Institute of Medical Biometry and Informatics (IMBI), University of Heidelberg, Heidelberg, Germany.
Department of Neuroradiology, University Medical Center, Medical Faculty Mannheim of Heidelberg University, Mannheim, Germany.
Nat Protoc. 2020 Feb;15(2):479-512. doi: 10.1038/s41596-019-0251-6. Epub 2020 Jan 13.
DNA methylation data-based precision cancer diagnostics is emerging as the state of the art for molecular tumor classification. Standards for choosing statistical methods with regard to well-calibrated probability estimates for these typically highly multiclass classification tasks are still lacking. To support this choice, we evaluated well-established machine learning (ML) classifiers including random forests (RFs), elastic net (ELNET), support vector machines (SVMs) and boosted trees in combination with post-processing algorithms and developed ML workflows that allow for unbiased class probability (CP) estimation. Calibrators included ridge-penalized multinomial logistic regression (MR) and Platt scaling by fitting logistic regression (LR) and Firth's penalized LR. We compared these workflows on a recently published brain tumor 450k DNA methylation cohort of 2,801 samples with 91 diagnostic categories using a 5 × 5-fold nested cross-validation scheme and demonstrated their generalizability on external data from The Cancer Genome Atlas.

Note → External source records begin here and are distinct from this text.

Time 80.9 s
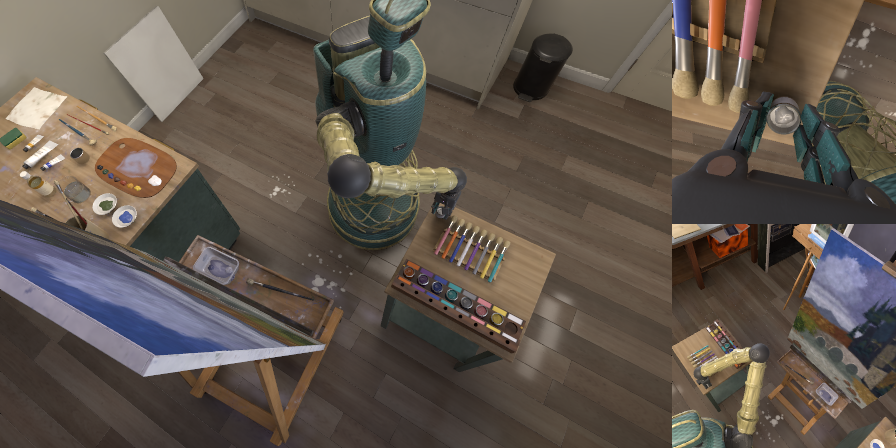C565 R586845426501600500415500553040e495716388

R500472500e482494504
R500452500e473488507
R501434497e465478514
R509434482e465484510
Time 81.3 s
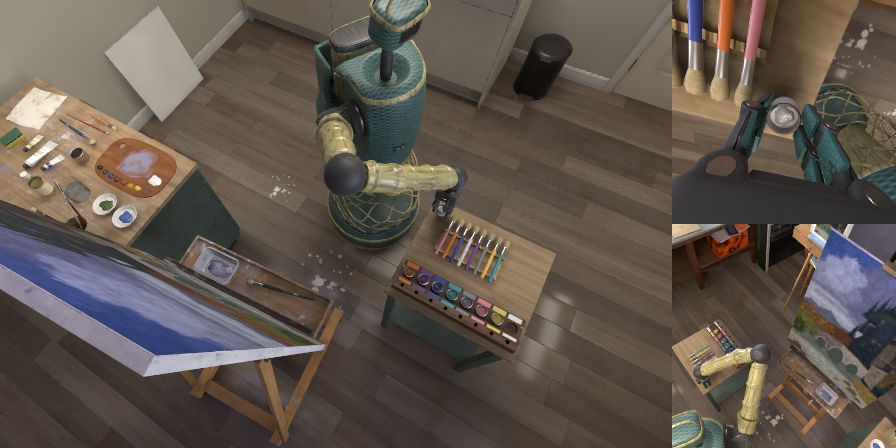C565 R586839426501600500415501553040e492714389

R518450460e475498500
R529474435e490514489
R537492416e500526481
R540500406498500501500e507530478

ELNET was the top stand-alone classifier with the best calibration profiles. The best overall two-stage workflow was MR-calibrated SVM with linear kernels closely followed by ridge-calibrated tuned RF. For calibration, MR was the most effective regardless of the primary classifier. The protocols developed as a result of these comparisons provide valuable guidance on choosing ML workflows and their tuning to generate well-calibrated CP estimates for precision diagnostics using DNA methylation data. Computation times vary depending on the ML algorithm from <15 min to 5 d using multi-core desktop PCs. Detailed scripts in the open-source R language are freely available on GitHub, targeting users with intermediate experience in bioinformatics and statistics and using R with Bioconductor extensions.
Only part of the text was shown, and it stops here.